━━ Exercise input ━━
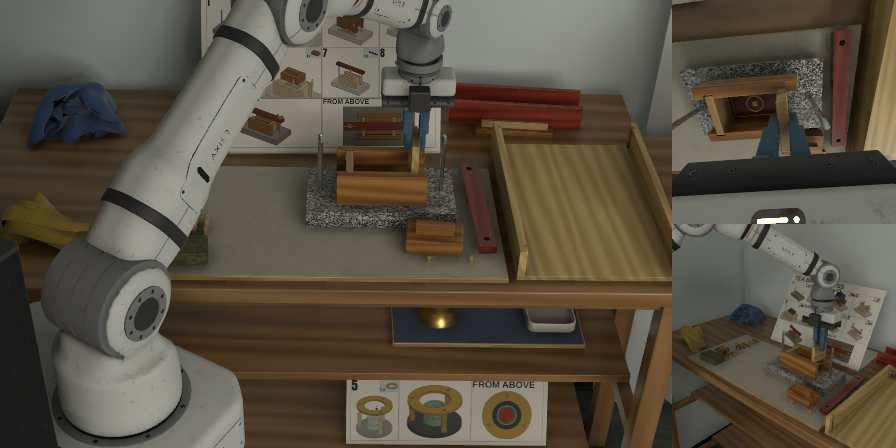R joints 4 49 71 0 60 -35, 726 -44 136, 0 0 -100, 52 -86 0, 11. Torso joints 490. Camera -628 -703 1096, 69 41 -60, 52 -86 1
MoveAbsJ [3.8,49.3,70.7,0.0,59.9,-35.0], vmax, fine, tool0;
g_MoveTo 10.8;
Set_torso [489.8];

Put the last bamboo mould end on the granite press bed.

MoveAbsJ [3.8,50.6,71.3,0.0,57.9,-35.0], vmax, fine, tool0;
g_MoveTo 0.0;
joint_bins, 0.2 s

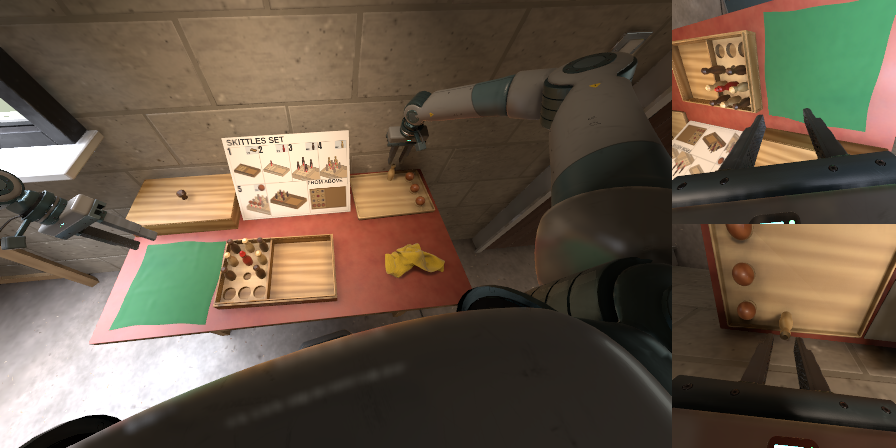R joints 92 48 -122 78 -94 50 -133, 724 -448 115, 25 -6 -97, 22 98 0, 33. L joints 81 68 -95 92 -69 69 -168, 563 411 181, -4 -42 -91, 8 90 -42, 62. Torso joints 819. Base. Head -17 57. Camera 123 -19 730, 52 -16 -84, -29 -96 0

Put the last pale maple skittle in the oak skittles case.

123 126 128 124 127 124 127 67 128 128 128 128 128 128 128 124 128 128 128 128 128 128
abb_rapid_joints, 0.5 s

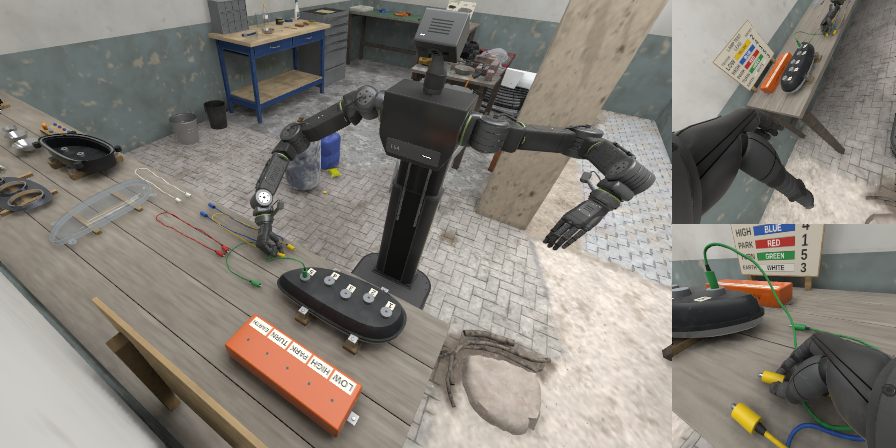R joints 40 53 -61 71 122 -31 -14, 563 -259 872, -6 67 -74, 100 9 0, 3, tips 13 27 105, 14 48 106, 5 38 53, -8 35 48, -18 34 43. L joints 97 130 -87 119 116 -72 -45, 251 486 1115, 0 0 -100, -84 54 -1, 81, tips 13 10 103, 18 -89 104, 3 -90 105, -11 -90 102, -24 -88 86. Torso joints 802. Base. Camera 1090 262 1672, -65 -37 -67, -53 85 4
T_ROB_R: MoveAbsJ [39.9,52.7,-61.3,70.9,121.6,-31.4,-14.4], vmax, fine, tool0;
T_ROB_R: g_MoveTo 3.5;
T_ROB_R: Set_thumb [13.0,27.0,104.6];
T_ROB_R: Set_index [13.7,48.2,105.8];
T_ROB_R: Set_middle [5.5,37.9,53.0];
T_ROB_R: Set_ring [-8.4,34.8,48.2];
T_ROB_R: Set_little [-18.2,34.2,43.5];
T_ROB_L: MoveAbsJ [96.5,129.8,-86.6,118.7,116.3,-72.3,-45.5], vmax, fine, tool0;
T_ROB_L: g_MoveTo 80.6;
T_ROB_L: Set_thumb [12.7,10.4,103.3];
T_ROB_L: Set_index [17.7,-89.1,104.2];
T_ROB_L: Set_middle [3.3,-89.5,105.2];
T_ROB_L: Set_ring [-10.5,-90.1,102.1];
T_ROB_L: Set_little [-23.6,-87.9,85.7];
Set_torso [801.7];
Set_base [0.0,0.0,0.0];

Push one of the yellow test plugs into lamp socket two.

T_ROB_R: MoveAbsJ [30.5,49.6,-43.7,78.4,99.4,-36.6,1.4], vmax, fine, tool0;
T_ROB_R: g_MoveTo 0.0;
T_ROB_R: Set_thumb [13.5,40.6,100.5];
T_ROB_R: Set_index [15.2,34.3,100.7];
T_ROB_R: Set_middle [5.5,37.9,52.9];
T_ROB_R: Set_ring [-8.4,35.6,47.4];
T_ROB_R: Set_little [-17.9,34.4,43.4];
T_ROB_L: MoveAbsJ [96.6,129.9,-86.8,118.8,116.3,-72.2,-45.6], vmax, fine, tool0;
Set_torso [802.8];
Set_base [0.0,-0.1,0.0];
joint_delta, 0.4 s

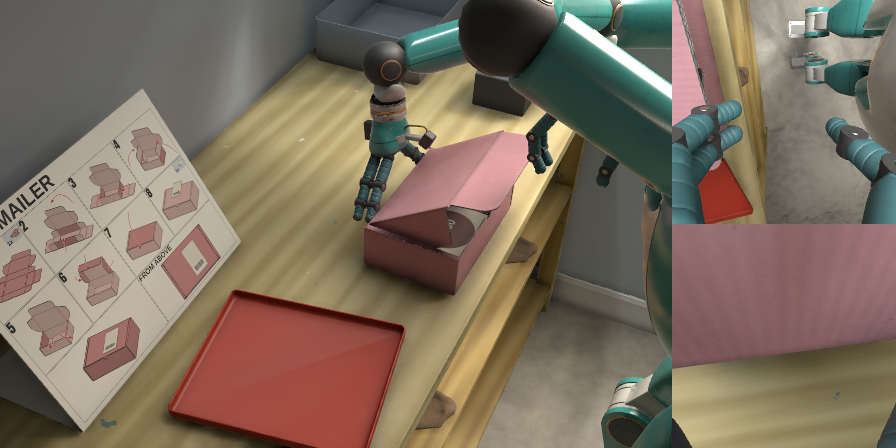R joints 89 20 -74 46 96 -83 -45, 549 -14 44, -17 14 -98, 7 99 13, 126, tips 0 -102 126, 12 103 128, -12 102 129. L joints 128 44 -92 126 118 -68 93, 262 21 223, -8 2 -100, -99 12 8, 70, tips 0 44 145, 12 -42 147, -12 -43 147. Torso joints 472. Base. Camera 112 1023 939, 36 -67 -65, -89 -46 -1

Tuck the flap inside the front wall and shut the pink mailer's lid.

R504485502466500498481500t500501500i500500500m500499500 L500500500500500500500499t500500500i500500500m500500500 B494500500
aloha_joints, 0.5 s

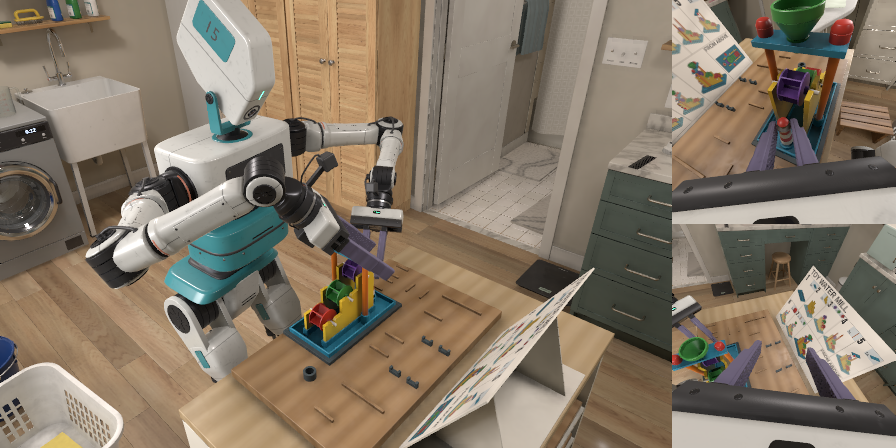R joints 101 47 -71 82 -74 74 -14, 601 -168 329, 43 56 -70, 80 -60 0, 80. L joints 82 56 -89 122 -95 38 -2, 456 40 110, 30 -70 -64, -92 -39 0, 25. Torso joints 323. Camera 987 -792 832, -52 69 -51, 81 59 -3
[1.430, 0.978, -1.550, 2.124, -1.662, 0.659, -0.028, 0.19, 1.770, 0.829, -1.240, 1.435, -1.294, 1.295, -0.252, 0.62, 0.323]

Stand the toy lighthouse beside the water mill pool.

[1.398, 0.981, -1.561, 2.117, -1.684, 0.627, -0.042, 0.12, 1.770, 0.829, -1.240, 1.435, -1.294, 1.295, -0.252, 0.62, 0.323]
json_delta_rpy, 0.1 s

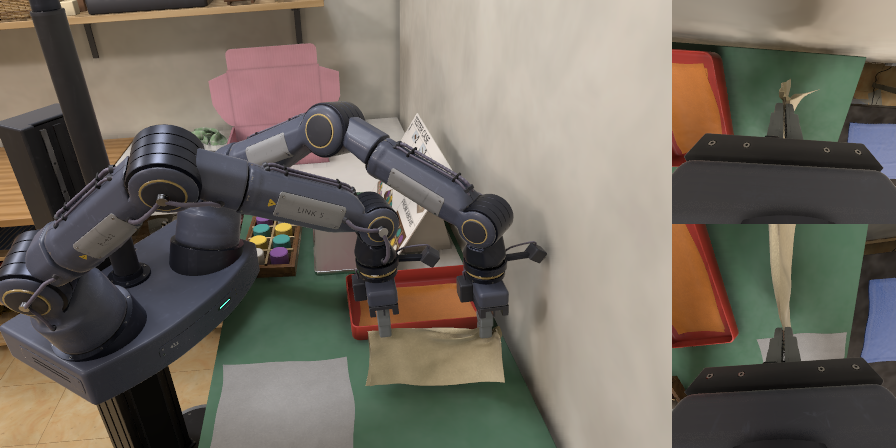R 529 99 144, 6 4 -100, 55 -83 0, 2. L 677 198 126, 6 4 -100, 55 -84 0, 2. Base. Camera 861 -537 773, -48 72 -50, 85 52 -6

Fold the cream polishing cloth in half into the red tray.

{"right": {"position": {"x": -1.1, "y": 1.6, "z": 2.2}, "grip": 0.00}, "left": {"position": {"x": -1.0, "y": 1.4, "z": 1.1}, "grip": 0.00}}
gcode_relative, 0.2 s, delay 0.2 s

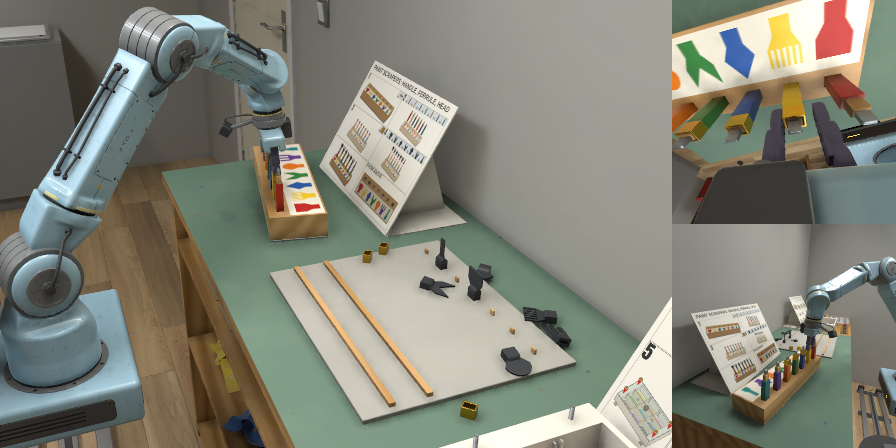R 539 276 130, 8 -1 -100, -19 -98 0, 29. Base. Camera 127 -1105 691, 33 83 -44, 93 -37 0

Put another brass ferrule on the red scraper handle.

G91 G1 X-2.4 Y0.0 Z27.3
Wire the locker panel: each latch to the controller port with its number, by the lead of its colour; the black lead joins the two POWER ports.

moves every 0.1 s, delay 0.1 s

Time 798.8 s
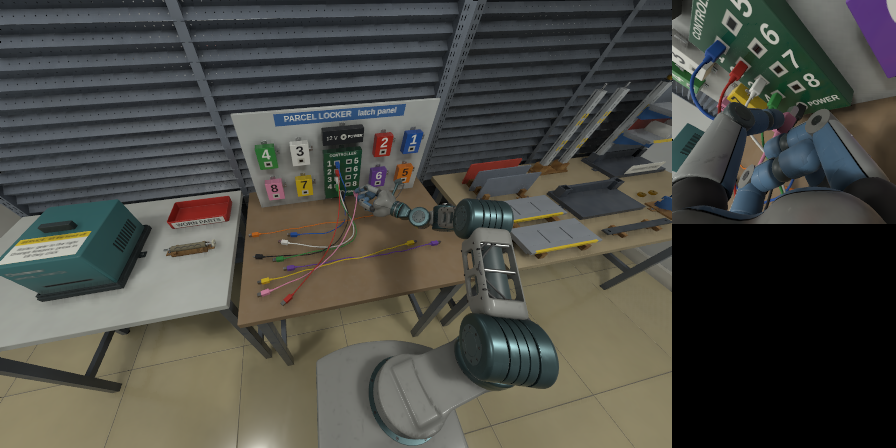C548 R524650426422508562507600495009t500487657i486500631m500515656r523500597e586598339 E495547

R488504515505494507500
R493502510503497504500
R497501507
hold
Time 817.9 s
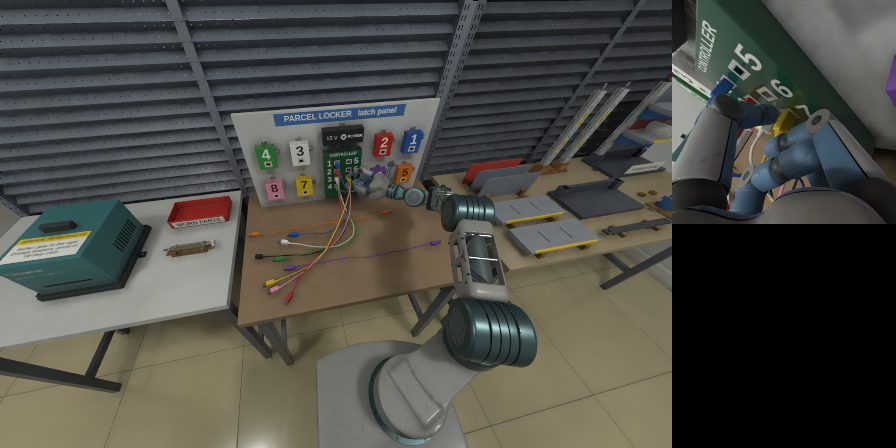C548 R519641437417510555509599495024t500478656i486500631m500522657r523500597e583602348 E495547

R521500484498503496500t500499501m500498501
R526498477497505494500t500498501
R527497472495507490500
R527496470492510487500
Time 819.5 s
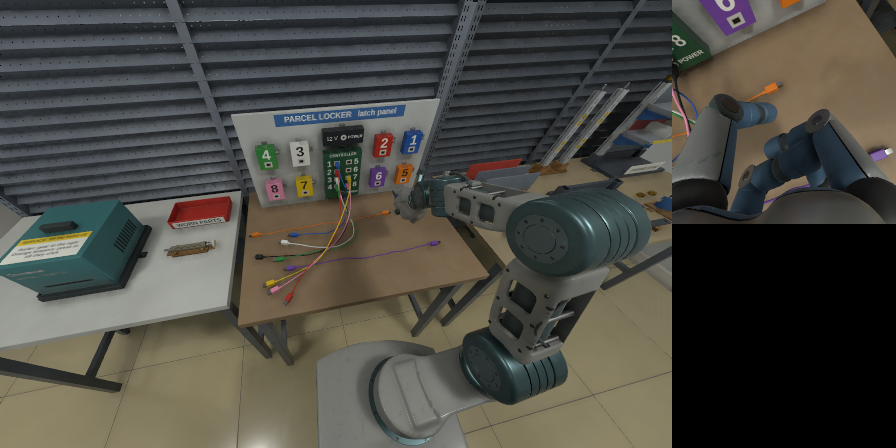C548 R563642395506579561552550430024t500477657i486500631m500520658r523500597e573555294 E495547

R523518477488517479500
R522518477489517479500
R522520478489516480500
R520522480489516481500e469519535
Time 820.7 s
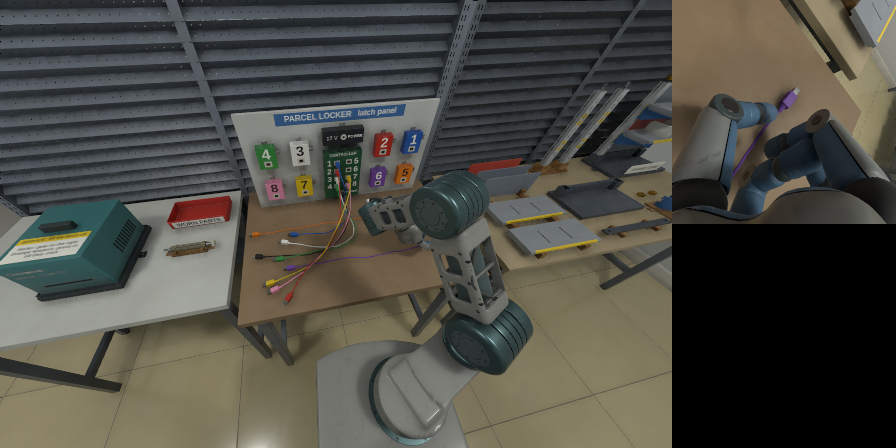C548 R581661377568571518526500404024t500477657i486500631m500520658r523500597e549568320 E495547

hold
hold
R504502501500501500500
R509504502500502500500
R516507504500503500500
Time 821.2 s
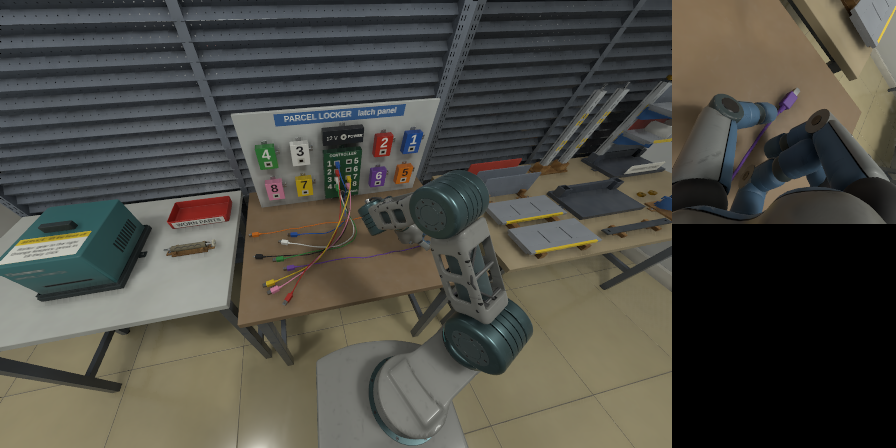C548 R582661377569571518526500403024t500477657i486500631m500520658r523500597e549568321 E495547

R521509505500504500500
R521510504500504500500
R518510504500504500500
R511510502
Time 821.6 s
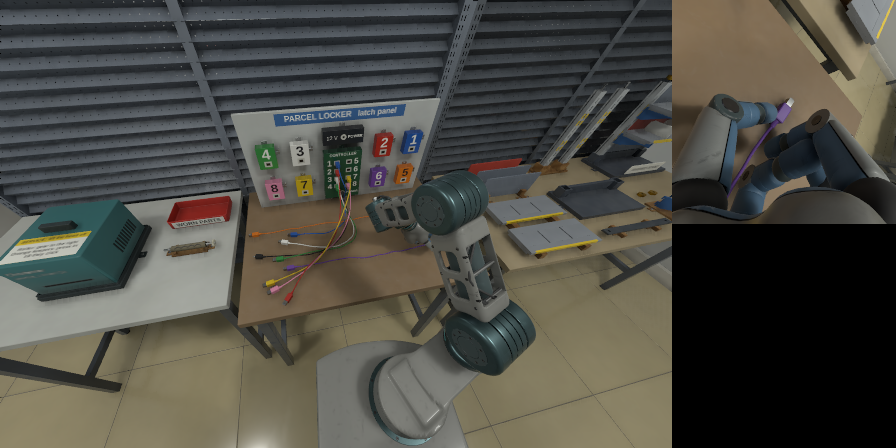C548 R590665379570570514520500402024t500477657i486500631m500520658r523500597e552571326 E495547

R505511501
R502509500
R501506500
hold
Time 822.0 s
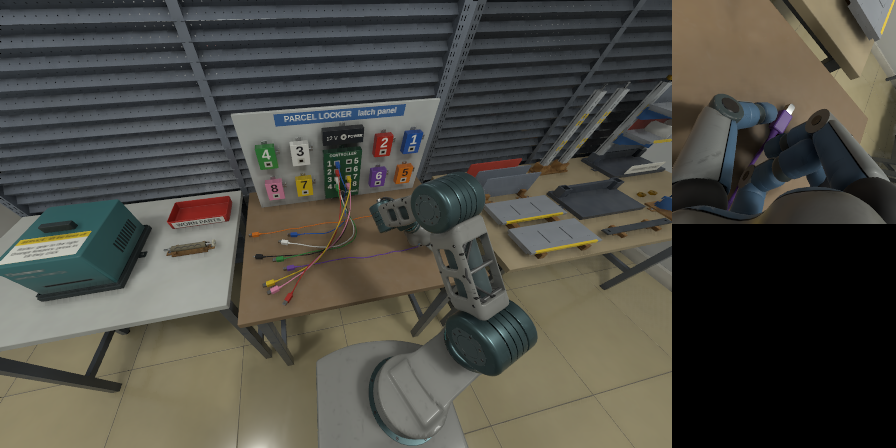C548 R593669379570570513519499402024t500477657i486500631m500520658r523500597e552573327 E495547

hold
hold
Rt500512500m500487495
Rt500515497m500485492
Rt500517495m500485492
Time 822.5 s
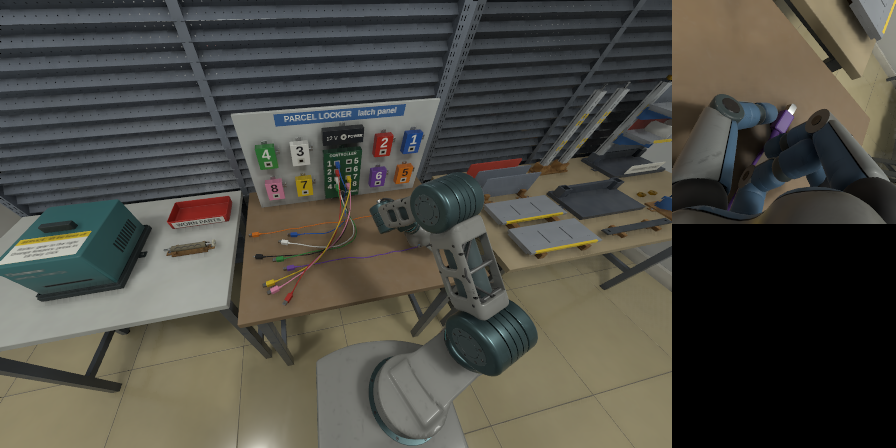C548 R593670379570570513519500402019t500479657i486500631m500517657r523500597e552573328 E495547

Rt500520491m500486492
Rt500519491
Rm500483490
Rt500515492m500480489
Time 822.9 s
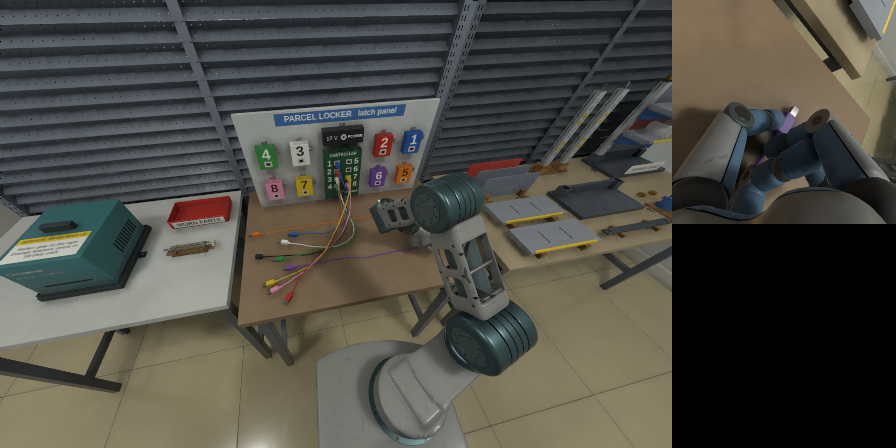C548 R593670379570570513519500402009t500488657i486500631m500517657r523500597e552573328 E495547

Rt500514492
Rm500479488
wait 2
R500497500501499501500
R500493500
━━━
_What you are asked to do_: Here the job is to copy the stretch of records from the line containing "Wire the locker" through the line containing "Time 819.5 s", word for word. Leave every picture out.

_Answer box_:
Wire the locker panel: each latch to the controller port with its number, by the lead of its colour; the black lead joins the two POWER ports.

moves every 0.1 s, delay 0.1 s

Time 798.8 s
C548 R524650426422508562507600495009t500487657i486500631m500515656r523500597e586598339 E495547

R488504515505494507500
R493502510503497504500
R497501507
hold
Time 817.9 s
C548 R519641437417510555509599495024t500478656i486500631m500522657r523500597e583602348 E495547

R521500484498503496500t500499501m500498501
R526498477497505494500t500498501
R527497472495507490500
R527496470492510487500
Time 819.5 s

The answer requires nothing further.